The adjacency matrix is processed further in the form of a standard Laplacian matrix, and the matrix is solved to obtain eigenvalues and eigenvectors. The eigenvalue of the matrix is 0, and the eigenvector corresponding to the eigenvalue is a constant. The eigenvector corresponding to the second smallest eigenvalue is an approximation of the potential function which is an approximate solution to the best map partition, and this eigenvector is also named Fiedler vector [39]. The potential function referred to here is an indicator vector that indicates to which subgraph the vertex is divided. The indicator vector is a constant vector. If the vertex belongs to a subgraph, then its element is 1, otherwise it is 0. The Fiedler vector is an approximation of the vector. Figure 6 lists the feature vector curves corresponding to the first four minimum eigenvalues and the eigenvector corresponding to the eigenvalue 0. Since the eigenmatrix operation library is used to solve the matrix [40], the limitation of the operation accuracy results in the minimum eigenvalue being close to a very small number of 0, so the feature vector has slight fluctuations. Finally, feature vector 2 is the Fiedler vector.

Fig. 6
figure 6

Eigenvectors corresponding to the first four minimum eigenvalues

Since similarity matrices are weighted using the information of the time-domain interval when calculating the adjacency matrix, the similarity of frames that are clustered far away in the time domain is well attenuated [41]. Therefore, the time-domain coherence of the subsequences is preserved and this limitation is also well represented in the Fiedler vector here. When there is a large difference in the independent variables in the Fiedler vector, there is no case where the dependent variables are similar. However, if we do not perform time-domain constraints on the similarity matrix, Fiedler here will have multiple extremum points which will cause the time domain to have a large number of independent variables with similar dependent variables [42]. As shown in Fig. 7, the eigenvalues and eigenvectors obtained when the Laplacian matrix is further solved for the unweighted similarity matrix are shown. Feature vector 2 has multiple peaks. After obtaining the Fiedler vector, we need to further cluster all the points. At this time, we face a new problem. We cannot determine in advance that the depth map sequence needs to be decomposed into several subsequences when clustering. That is, the clustering category number is uncertain. To solve this problem, this paper further proposes a bipartite iterative clustering algorithm [43].

Fig. 7
figure 7

Unweighted similarity matrix for solving eigenvalues and eigenvectors

5.4 Iterative clustering algorithm

As mentioned earlier, a gesture depth map sequence includes several segments that cannot be predicted in advance which makes it unable to provide a category number of parameters for the clustering algorithm [3]. Because the traditional K-means clustering algorithm cannot solve this problem, this paper improves it and proposes a binary iterative clustering algorithm.
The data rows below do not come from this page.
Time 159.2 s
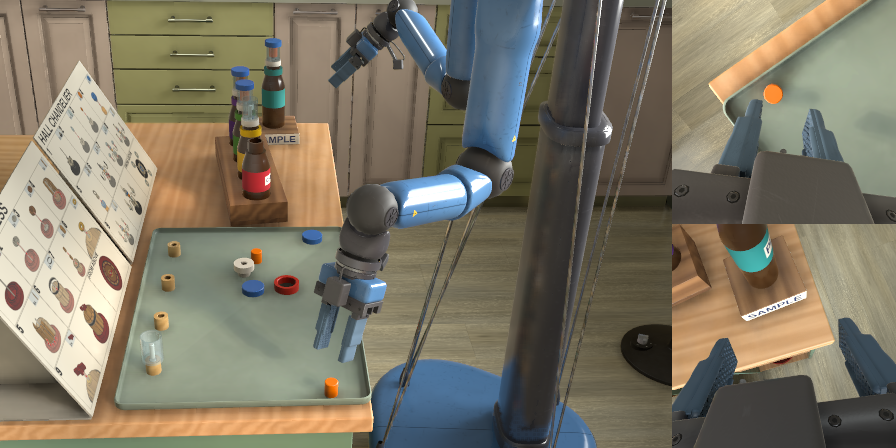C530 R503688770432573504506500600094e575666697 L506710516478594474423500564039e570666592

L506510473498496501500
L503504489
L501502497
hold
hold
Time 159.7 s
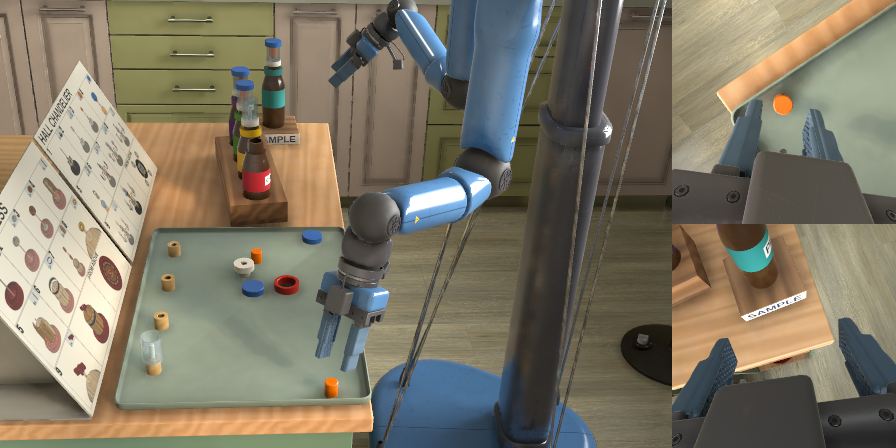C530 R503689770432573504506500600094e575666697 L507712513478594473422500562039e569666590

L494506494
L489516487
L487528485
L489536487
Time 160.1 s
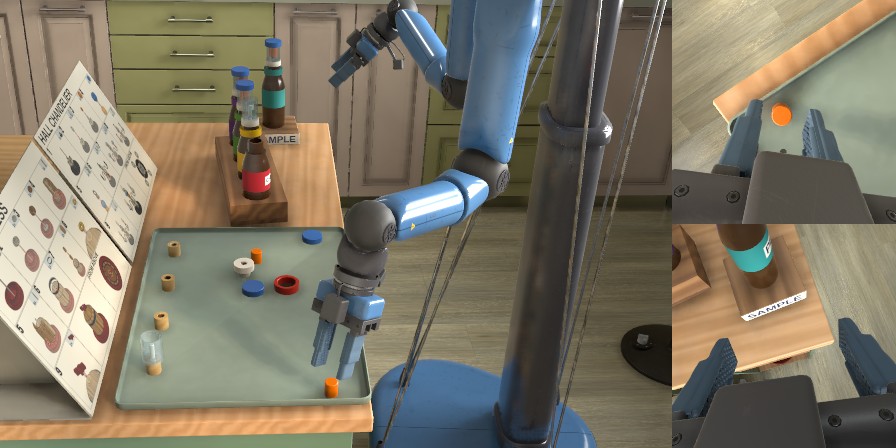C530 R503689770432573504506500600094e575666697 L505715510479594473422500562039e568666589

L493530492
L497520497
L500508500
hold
For the depth map sequence A, firstly find the similarity \(d_{A}\) of the similarity between the frame and the frame. The similarity mean can be obtained from formula 6 by the degree of the vertex:

$$d_{A} \frac{{\mathop \sum \nolimits_{i = 1}^{n} d_{i} }}{{n^{2} }}$$
(6)

In order to determine whether it is necessary to continue segmentation of sequence A, that is whether the cluster iteration stops, find the similarity mean of its two subclasses. Assuming that its two subsequences are B and C [44], then the similarity values \(d_{B}\) and \(d_{c}\) can also be obtained from the vertex degrees of B and C. If the value of \(\left( {d_{B} + d_{c} } \right)/2\) is similar to \(d_{A}\) which means that the change of sequence A has been relatively smooth and it is stop the iteration. Set the iteration stop condition as shown in Eq. 7.
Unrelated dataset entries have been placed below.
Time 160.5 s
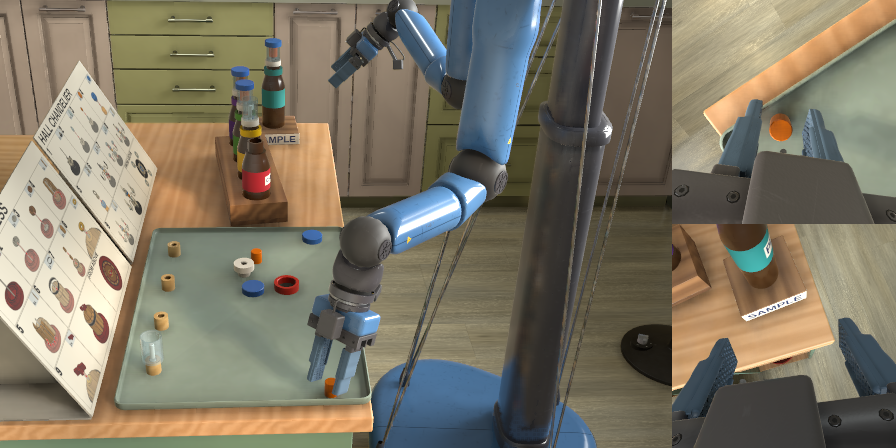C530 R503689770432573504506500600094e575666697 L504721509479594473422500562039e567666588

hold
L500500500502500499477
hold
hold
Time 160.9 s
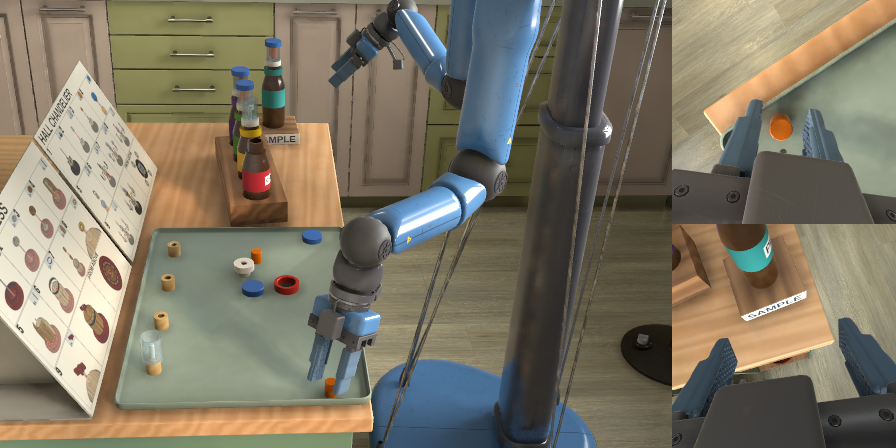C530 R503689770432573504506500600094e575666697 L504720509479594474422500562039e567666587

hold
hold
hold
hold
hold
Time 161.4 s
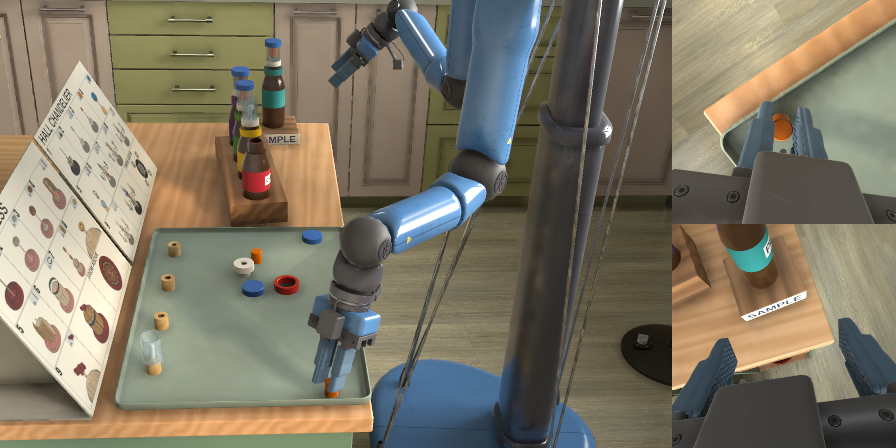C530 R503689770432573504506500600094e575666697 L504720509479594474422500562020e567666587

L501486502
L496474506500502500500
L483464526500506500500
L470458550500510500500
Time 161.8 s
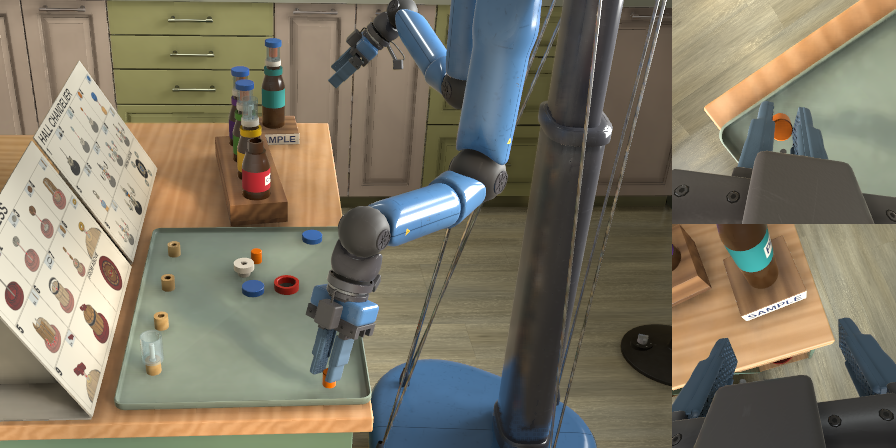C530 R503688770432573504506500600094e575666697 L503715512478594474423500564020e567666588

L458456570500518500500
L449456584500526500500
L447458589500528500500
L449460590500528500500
$$K_{\text{stop}} = \frac{{d_{A} }}{{\left( {d_{B} + d_{c} } \right)/2}} \ge \tau_{\text{stop}}$$
(7)

When the parameter \(K_{\text{stop}}\) gradually converges to 1, the change of the sequence A gradually becomes gentle [45]. In this time, the threshold \(\tau_{\text{stop}}\) can be set to control the number of iterations and the number of categories in the sequence. The range of \(\tau_{\text{stop}}\) is [0, 1].
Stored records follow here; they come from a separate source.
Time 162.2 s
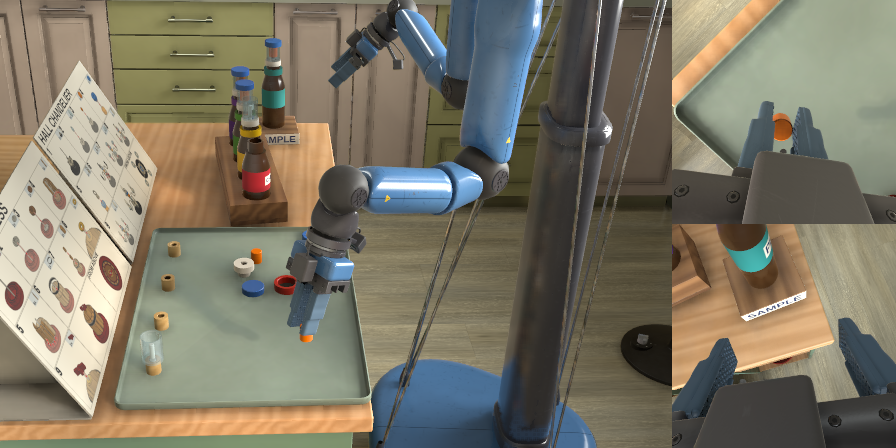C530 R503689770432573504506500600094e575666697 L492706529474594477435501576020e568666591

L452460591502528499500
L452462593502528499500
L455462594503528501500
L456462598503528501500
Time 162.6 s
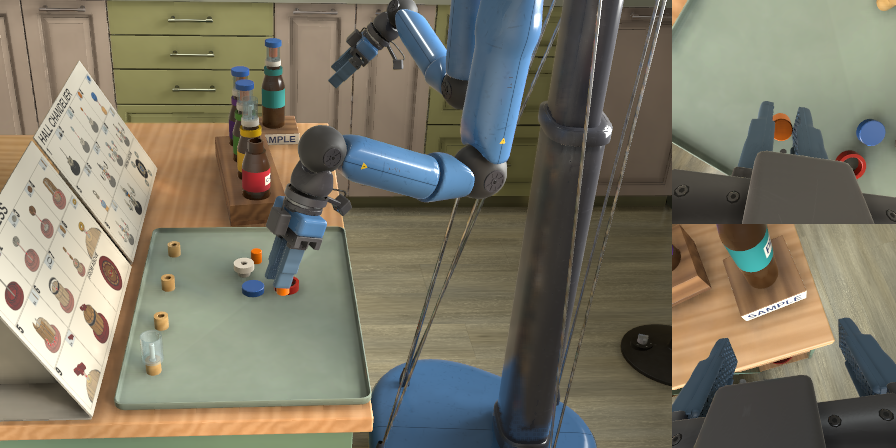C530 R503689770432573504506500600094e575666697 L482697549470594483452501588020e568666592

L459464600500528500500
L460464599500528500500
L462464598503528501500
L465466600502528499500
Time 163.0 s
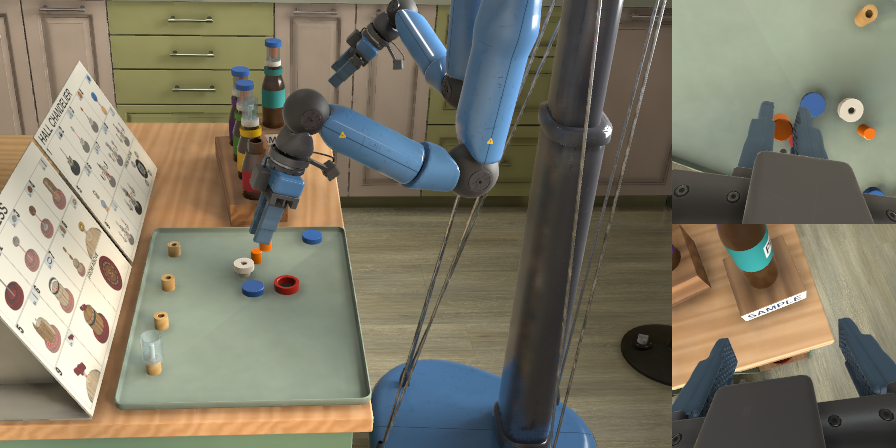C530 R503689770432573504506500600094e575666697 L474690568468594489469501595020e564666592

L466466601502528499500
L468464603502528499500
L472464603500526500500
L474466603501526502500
6 Gesture key node extraction of sequence decomposition

The extraction of key nodes refers to finding one of the most representative frames in each depth map sequence sub-segment decomposed above and using this as a key node of the gesture. For a sub-fragment, we use the Euclidean distance between any two frames in the same segment to select the key frame, calculate the Euclidean distance between each frame in the sequence and all other frames and select the Euclidean distance between the frame and other frames [46]. Assuming that \(C_{k}\) is the kth segment in the m video segments, the key point selection method is given by Eq. 8:

$$kf_{i,k} = \arg \hbox{min} \mathop \sum \limits_{{j \in C_{k} }}^{{i \in C_{k} }} {\text{dis}}\left( {F_{i} ,F_{j} } \right)$$
(8)

Then, \(kf_{i,k}\) represents the key point in the kth segment, and the key node set of the entire gesture is expressed as \(\left\{ {kf_{{i_{1} ,1}} ,kf_{{i_{2} ,2}} , \ldots ,kf_{{i_{m} ,m}} } \right\}\). In the above manner, the most representative frame can be extracted from each subsequence as a key action node. Then, we will make a new sequence of extracted frames for gesture recognition. Key Point Set Extracted from Gesture Decomposition, the time-domain information is compressed to a certain extent which reduces a large amount of redundant information caused by high similarity between adjacent frames. In addition, the gesture decomposition according to the different degree of sequence density can decompose the depth map sequence into subsequences of different sizes. This decomposition can reduce the difference between sequences due to the speed change of the gesture [47].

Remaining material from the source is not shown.